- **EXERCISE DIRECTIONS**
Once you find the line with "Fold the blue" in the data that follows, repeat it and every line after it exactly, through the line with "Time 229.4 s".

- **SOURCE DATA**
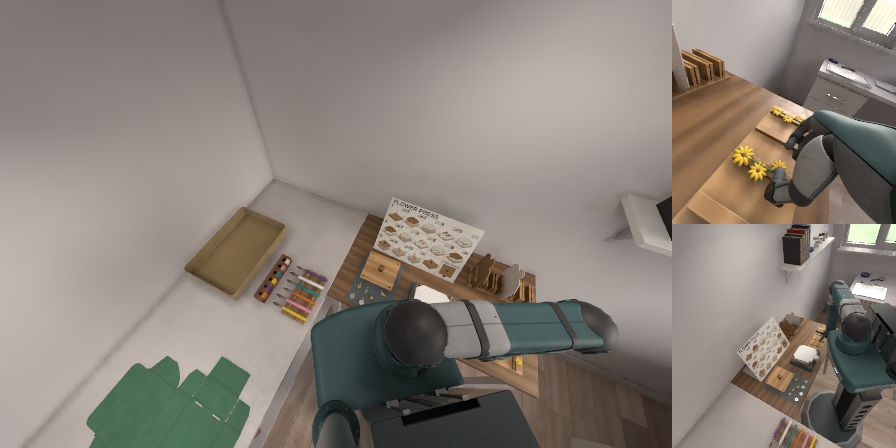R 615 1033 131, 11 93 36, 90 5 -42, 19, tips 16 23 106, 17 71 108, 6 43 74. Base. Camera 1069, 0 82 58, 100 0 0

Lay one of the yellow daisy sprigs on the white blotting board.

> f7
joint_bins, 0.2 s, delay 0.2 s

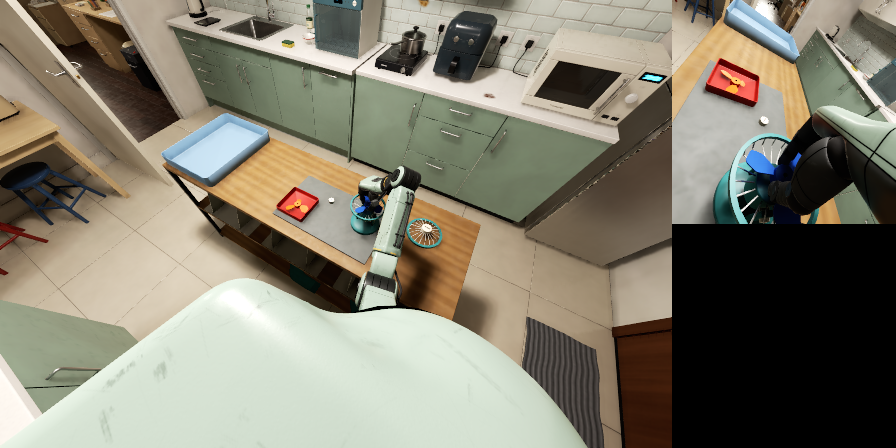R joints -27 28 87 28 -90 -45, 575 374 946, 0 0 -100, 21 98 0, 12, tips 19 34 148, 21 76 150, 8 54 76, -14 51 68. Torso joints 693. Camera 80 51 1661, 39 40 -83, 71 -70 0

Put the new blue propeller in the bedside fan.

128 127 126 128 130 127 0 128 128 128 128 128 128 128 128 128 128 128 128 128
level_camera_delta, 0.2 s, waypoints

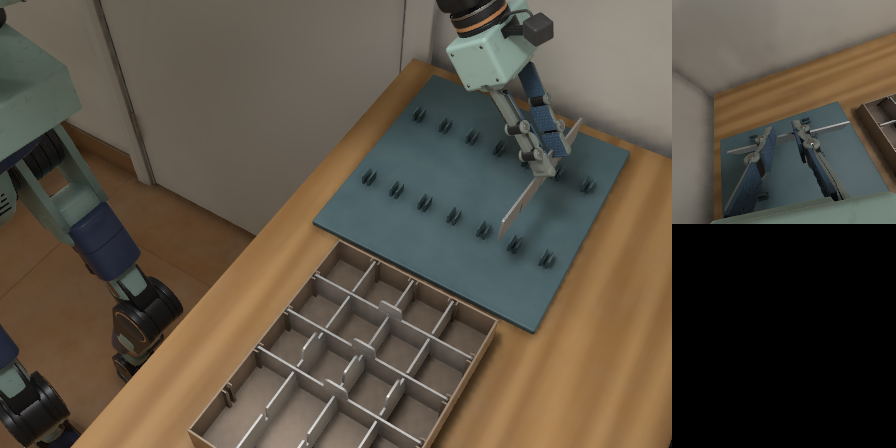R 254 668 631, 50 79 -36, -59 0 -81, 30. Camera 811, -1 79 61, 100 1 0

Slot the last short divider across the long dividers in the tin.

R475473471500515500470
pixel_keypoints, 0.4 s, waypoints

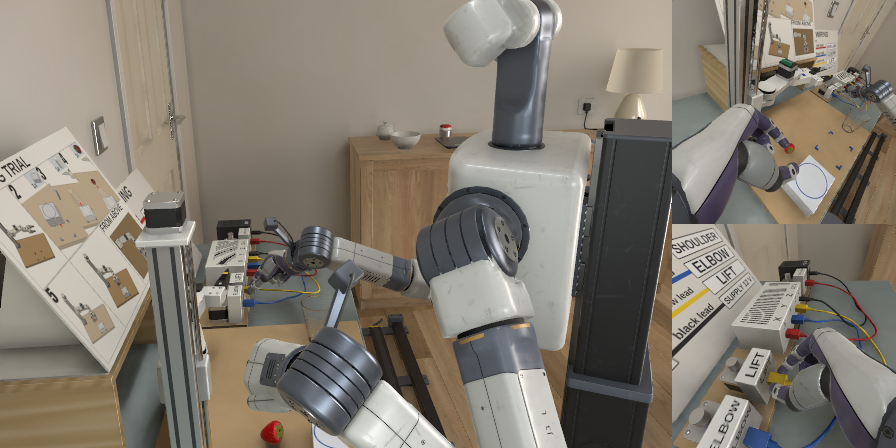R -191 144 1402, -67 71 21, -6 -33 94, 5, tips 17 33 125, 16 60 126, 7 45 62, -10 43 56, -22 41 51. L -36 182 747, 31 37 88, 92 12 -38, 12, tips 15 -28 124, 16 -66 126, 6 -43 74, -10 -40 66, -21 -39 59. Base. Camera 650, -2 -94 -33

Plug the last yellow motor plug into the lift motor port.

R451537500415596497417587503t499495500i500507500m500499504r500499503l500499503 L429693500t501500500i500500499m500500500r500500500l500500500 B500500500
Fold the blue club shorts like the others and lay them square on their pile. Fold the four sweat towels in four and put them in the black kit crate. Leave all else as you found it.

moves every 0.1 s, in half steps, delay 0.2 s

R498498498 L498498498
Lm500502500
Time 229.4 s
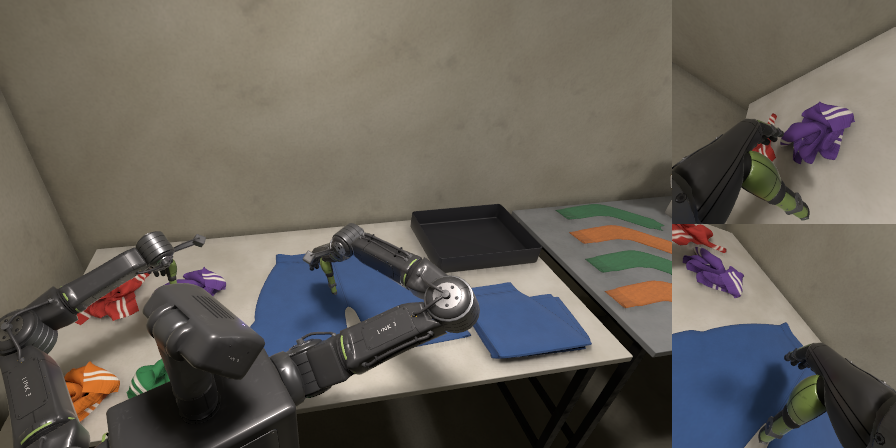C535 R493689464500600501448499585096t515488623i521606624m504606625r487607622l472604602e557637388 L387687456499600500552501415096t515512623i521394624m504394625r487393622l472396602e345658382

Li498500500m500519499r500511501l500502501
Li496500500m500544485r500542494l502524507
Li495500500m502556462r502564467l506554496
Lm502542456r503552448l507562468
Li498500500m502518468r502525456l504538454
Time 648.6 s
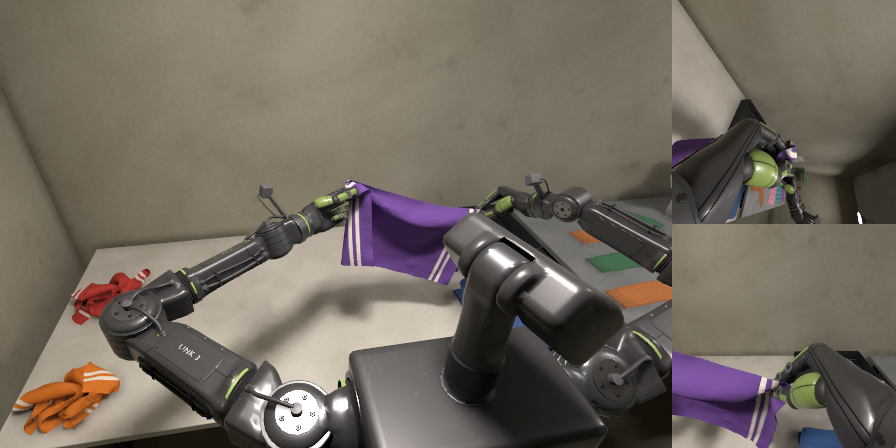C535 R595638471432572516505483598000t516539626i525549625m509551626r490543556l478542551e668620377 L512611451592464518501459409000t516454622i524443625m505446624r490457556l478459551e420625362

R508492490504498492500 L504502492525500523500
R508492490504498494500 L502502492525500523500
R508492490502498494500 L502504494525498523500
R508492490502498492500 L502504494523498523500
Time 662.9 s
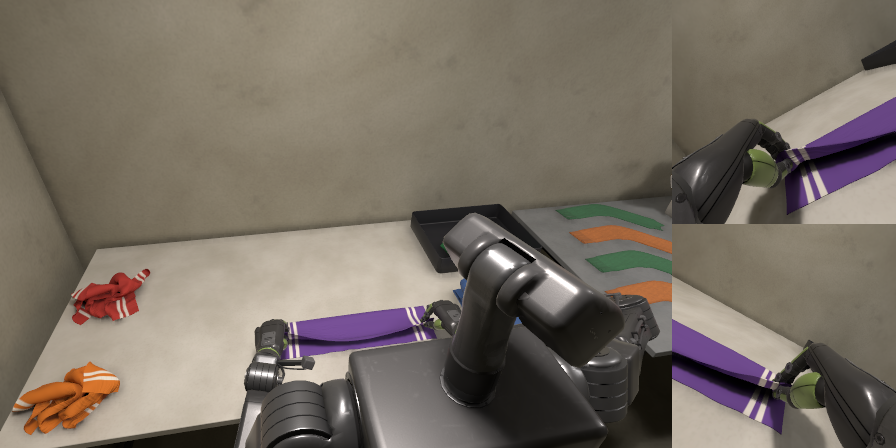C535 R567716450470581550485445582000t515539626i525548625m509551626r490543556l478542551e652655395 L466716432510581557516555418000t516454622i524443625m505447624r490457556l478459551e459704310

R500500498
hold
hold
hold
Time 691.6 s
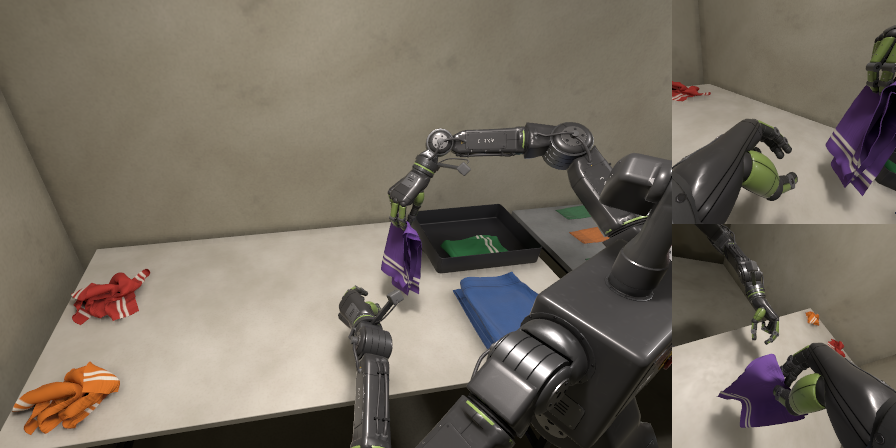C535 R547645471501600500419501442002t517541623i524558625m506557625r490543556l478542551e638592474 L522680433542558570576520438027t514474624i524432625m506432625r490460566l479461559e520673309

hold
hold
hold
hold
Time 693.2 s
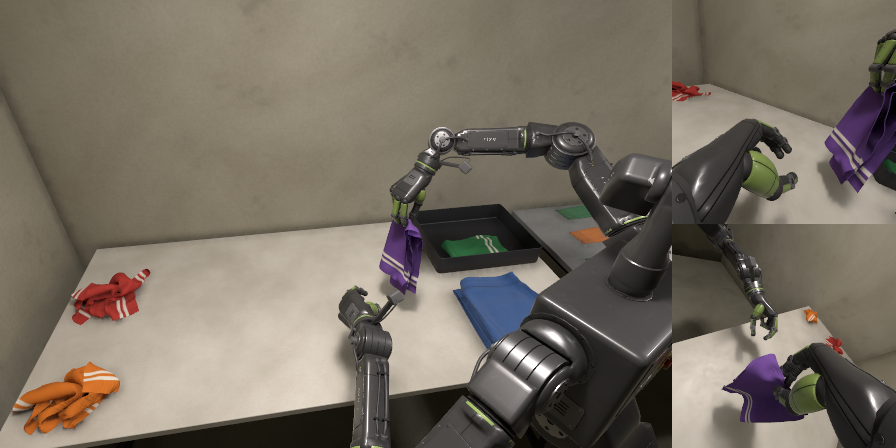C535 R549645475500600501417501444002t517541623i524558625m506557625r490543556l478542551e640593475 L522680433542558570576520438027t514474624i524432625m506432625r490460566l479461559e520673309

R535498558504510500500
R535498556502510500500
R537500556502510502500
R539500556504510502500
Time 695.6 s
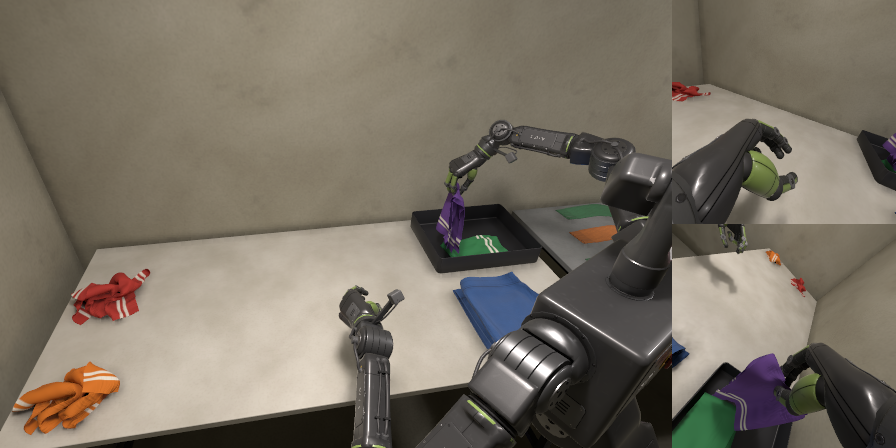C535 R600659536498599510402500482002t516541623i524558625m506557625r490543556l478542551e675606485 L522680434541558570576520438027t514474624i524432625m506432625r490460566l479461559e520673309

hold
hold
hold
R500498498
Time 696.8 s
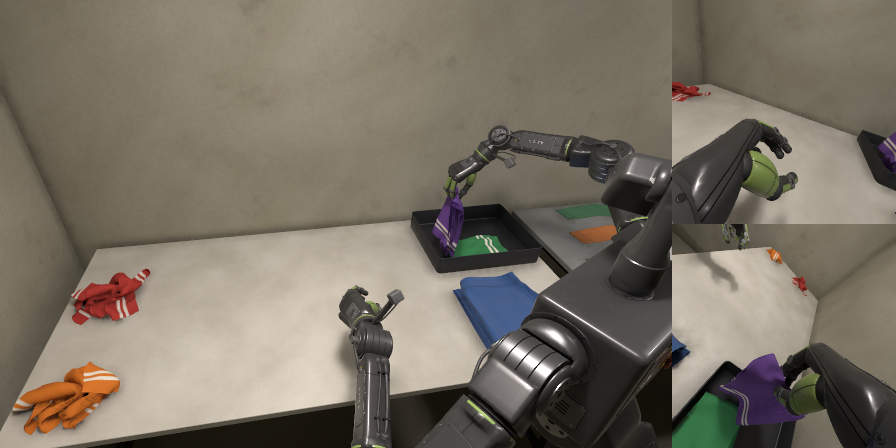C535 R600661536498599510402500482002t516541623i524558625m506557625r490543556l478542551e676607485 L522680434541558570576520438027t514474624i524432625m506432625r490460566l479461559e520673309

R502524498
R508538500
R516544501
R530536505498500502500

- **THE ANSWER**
Fold the blue club shorts like the others and lay them square on their pile. Fold the four sweat towels in four and put them in the black kit crate. Leave all else as you found it.

moves every 0.1 s, in half steps, delay 0.2 s

R498498498 L498498498
Lm500502500
Time 229.4 s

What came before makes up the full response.